Intermittent timeouts on API endpoints

Incident Report for The Rust Programming Language

Resolved

crates.io has returned to normal service with the processing of the download count backlog from earlier and the completion of the long running background jobs. Investigations will continue during normal hours for the crates.io team to ascertain what is causing elevated database load.
Posted Feb 15, 2024 - 02:43 UTC

Update

We are continuing to monitor for any further issues.
Posted Feb 15, 2024 - 00:12 UTC

Monitoring

The long running background job has completed, and response times for the summary endpoint have returned to normal.

The next invocation of the relevant background job will be at 00:30 UTC (so in just under 20 minutes); we will be monitoring that closely to see if any problems resurface at that point.
Posted Feb 15, 2024 - 00:12 UTC

Identified

We believe this issue is being caused by excess database load related to a bug fix deployed earlier today around download counting. This bug fix has caused the normal background processing of per-crate download count totals to take significantly longer and require more resources than usual.

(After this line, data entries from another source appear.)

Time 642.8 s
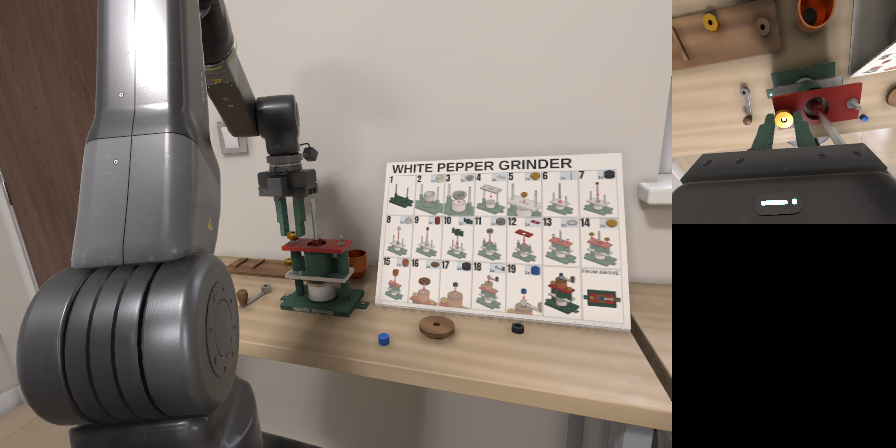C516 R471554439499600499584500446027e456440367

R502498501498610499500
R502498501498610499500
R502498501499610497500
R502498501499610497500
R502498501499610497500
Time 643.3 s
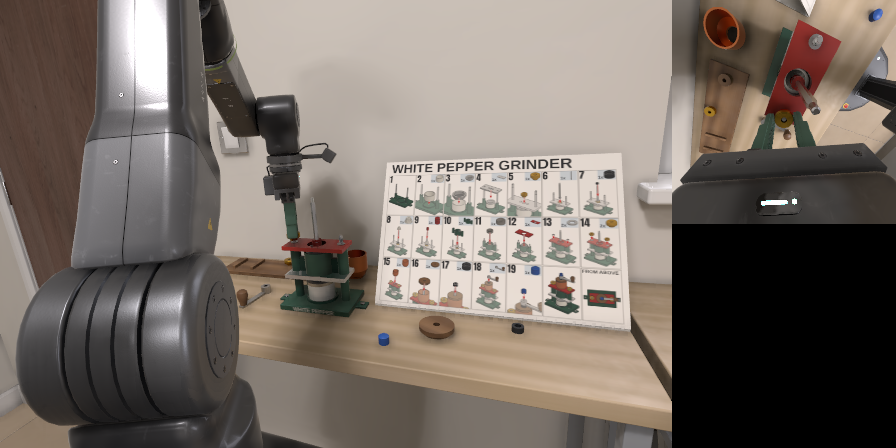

We will shortly be temporarily disabling the summary endpoint to alleviate some of the load on the database.
Posted Feb 14, 2024 - 22:13 UTC

Update

(If this looks suspiciously similar to https://status.crates.io/incidents/t49v2pfpv0vl, the same issue reappeared on the summary endpoint literally within seconds of resolving that incident. C'est la vie.)
Posted Feb 14, 2024 - 19:30 UTC

Investigating

Some crates.io endpoints are timing out at present, including the summary route that drives the crates.io home page. We are investigating.
Posted Feb 14, 2024 - 19:30 UTC
This incident affected: crates.io.